= Elsie Giorgi =

American physician

Elsie A. Giorgi (c. 1911 – June 19, 1998) was an American physician who worked at Bellevue Hospital in New York City before moving to Cedars-Sinai Medical Center in Los Angeles.

==Life==
Giorgi was born in The Bronx, New York City, to Italian immigrant parents; she was the youngest of ten siblings. After attending Hunter College on a scholarship, she worked for a trucking company for twelve years before she could afford the tuition fees to attend the Columbia University College of Physicians and Surgeons. She graduated from Columbia in 1949.

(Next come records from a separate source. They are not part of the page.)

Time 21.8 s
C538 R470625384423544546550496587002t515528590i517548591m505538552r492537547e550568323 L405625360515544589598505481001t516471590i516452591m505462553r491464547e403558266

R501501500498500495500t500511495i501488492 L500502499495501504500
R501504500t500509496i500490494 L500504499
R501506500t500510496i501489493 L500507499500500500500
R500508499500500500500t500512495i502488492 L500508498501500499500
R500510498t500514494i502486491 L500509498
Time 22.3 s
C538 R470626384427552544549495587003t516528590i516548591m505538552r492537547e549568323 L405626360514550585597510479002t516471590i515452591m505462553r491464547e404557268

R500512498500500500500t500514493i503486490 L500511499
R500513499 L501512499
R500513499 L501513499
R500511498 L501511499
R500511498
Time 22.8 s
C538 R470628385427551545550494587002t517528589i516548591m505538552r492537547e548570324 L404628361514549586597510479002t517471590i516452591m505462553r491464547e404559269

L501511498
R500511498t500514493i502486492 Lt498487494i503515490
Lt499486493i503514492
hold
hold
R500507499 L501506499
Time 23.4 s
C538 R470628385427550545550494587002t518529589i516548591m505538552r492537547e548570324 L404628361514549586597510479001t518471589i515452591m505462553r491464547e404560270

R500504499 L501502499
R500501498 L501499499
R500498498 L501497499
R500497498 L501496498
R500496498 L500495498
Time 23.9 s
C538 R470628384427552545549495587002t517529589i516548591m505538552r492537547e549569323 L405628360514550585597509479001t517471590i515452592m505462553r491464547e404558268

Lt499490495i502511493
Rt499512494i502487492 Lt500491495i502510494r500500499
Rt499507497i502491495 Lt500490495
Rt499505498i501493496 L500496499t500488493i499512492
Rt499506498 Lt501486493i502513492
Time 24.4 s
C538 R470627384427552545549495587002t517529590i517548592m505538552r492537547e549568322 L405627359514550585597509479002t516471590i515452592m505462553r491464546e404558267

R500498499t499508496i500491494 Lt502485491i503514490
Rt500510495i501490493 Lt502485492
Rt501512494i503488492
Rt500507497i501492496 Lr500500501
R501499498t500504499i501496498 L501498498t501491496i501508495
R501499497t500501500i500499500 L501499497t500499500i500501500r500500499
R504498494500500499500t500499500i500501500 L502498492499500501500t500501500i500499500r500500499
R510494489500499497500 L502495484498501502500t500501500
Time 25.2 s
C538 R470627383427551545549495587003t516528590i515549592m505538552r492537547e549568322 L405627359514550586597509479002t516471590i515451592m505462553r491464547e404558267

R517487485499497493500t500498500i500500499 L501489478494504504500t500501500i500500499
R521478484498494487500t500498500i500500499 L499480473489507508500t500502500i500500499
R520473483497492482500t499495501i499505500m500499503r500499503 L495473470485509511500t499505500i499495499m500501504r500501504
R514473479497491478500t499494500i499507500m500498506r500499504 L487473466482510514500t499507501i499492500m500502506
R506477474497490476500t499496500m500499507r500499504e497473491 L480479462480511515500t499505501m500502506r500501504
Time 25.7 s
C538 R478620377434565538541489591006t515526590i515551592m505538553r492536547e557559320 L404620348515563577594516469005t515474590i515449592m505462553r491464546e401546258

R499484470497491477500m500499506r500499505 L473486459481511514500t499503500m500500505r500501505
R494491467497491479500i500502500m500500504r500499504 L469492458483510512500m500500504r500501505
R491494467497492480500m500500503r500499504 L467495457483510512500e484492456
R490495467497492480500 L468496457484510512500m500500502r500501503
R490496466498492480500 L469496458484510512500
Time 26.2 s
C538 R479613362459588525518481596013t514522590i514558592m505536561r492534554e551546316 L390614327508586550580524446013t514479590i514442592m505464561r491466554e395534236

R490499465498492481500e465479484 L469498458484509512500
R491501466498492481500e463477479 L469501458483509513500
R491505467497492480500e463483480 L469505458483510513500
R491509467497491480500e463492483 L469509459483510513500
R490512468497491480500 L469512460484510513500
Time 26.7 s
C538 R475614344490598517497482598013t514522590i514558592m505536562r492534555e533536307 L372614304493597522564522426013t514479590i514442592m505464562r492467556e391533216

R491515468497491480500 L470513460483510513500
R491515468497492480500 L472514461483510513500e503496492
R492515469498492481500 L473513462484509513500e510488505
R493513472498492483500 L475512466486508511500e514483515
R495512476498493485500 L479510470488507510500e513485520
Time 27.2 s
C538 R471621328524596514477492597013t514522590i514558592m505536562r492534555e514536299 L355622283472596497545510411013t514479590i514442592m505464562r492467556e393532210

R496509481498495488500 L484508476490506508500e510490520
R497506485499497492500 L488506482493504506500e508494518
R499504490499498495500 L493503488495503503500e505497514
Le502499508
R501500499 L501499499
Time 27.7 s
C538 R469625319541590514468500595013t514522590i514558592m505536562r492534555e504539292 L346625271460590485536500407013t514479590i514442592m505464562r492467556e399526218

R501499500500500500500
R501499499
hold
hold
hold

Giorgi began her career at Bellevue Hospital where she spent ten years rising from an intern to chief of clinics, while also running a private practice in Manhattan and working at a clinic in East Harlem. She relocated to Los Angeles in 1961 for a psychiatry residency at Cedars-Sinai Medical Center, running the center's clinic and setting up a home-care program. In 1967, she established Watts Health Center, a free clinic funded by the Office of Economic Opportunity, in the low-income neighborhood of Watts after she was "appalled" by the health of local children whom she had volunteered to examine as part of the Head Start program. She also ran a private practice in Beverly Hills which served a wealthy clientele including numerous celebrities. She was a medical adviser on the 1991 film The Doctor and the television series Diagnosis: Murder.

Giorgi never married; she once told a reporter, "I am Italian, so that means Italian men who want a docile wife and lots of babies. Do you see any trace of a docile person in my eyes?" She died in Los Angeles in 1998 from a heart attack.